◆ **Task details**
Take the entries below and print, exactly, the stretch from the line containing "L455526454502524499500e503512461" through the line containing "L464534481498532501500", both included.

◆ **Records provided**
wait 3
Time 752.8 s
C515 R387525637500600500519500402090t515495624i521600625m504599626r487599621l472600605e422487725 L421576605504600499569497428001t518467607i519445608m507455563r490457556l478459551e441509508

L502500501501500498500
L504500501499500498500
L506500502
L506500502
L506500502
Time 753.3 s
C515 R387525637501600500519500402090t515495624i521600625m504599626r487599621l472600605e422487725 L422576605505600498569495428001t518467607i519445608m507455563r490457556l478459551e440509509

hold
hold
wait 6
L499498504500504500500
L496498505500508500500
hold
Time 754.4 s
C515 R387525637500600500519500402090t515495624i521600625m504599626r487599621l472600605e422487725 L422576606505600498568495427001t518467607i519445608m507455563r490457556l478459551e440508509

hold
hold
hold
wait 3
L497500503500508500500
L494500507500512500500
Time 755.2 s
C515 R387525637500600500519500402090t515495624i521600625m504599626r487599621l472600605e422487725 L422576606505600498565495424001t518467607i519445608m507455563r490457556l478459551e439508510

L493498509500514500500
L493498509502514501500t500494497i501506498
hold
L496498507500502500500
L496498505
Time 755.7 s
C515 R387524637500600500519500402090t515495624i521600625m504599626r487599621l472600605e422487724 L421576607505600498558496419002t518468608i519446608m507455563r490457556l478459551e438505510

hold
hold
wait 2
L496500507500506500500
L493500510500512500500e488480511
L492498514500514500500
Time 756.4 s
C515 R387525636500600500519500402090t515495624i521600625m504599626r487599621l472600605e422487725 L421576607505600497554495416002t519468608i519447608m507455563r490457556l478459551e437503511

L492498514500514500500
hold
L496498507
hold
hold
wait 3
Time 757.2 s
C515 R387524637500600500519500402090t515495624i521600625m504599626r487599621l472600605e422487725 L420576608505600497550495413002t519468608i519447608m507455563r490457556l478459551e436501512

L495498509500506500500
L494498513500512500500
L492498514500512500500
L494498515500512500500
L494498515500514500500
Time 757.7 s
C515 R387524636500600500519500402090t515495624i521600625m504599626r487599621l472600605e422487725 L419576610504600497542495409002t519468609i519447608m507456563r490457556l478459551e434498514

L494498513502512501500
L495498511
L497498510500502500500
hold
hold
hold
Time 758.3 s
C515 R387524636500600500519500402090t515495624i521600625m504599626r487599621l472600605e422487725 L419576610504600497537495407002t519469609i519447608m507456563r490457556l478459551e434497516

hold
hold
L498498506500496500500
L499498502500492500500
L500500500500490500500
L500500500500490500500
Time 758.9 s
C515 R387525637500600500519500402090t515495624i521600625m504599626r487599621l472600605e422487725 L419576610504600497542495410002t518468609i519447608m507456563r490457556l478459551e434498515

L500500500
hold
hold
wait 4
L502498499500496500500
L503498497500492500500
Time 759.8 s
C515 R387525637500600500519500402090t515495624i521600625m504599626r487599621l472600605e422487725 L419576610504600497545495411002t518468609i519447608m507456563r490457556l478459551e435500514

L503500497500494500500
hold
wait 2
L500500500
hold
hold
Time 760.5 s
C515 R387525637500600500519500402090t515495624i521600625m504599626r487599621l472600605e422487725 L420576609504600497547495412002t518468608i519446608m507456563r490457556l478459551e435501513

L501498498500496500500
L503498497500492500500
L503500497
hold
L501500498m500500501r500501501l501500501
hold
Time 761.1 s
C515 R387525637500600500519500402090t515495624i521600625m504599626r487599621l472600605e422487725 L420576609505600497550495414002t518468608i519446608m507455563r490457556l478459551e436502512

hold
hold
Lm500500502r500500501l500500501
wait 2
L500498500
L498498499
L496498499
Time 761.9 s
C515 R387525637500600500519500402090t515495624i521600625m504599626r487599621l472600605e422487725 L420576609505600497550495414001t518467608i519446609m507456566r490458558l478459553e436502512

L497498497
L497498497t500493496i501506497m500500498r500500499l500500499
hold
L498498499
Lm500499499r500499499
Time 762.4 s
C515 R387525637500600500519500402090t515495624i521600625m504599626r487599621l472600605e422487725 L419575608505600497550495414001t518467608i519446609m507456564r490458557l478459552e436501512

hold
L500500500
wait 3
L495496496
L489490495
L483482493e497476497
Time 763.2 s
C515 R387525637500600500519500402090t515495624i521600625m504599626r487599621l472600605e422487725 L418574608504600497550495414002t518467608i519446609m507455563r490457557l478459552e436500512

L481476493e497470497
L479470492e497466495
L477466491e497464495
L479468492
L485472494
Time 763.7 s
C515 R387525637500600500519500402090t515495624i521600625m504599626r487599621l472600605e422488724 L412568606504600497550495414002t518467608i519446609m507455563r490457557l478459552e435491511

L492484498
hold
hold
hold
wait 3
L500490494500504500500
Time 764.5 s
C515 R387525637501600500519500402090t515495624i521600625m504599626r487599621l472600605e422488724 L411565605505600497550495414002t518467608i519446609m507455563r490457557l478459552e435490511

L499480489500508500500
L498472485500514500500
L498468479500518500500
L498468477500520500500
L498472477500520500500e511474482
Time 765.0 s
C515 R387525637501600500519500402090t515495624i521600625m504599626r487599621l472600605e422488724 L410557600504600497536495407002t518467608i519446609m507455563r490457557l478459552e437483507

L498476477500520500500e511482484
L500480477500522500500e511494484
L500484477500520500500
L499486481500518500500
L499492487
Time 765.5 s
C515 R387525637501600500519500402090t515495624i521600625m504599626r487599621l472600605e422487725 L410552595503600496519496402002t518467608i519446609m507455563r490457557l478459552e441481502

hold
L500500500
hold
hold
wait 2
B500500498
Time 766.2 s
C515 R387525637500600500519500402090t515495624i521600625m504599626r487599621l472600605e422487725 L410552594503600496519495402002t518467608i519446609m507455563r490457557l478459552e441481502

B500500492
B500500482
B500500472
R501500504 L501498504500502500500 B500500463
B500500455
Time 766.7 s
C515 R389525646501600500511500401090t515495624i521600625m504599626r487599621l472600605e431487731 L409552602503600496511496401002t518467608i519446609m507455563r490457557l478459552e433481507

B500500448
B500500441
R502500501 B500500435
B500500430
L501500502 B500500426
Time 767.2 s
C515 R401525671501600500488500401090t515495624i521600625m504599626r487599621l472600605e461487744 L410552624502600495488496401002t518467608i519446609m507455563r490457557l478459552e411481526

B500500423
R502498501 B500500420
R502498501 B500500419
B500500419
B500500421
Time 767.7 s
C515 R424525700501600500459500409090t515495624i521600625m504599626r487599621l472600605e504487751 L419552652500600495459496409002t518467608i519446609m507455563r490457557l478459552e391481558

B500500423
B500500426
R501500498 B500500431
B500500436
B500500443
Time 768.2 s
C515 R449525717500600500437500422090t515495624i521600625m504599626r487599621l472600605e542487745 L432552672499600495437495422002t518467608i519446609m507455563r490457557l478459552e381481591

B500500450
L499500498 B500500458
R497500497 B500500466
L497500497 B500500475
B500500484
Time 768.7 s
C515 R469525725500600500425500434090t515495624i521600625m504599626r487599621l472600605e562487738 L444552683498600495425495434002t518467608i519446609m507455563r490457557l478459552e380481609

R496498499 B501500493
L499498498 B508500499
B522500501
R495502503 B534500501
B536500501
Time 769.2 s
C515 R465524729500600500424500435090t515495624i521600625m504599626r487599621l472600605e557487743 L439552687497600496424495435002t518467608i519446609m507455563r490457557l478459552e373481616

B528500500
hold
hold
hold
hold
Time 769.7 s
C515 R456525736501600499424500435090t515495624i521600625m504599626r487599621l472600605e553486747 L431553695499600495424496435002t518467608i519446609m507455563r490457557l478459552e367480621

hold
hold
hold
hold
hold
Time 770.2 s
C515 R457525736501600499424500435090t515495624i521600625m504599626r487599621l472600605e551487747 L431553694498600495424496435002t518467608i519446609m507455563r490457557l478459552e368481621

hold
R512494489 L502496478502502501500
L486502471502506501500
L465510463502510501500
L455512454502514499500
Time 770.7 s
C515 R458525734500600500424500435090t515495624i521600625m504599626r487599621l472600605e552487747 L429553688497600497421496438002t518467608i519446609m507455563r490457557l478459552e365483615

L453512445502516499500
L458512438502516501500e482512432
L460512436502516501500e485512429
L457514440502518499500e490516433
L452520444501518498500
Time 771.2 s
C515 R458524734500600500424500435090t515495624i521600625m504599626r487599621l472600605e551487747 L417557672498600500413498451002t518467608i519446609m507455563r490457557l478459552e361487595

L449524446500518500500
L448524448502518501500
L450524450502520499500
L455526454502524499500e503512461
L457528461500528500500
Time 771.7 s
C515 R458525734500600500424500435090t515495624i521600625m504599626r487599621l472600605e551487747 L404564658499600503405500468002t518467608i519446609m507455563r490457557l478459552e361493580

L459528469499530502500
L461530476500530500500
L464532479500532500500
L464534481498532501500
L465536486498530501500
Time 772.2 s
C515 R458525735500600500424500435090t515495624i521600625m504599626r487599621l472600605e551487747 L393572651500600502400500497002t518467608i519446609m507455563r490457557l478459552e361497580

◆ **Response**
L455526454502524499500e503512461
L457528461500528500500
Time 771.7 s
C515 R458525734500600500424500435090t515495624i521600625m504599626r487599621l472600605e551487747 L404564658499600503405500468002t518467608i519446609m507455563r490457557l478459552e361493580

L459528469499530502500
L461530476500530500500
L464532479500532500500
L464534481498532501500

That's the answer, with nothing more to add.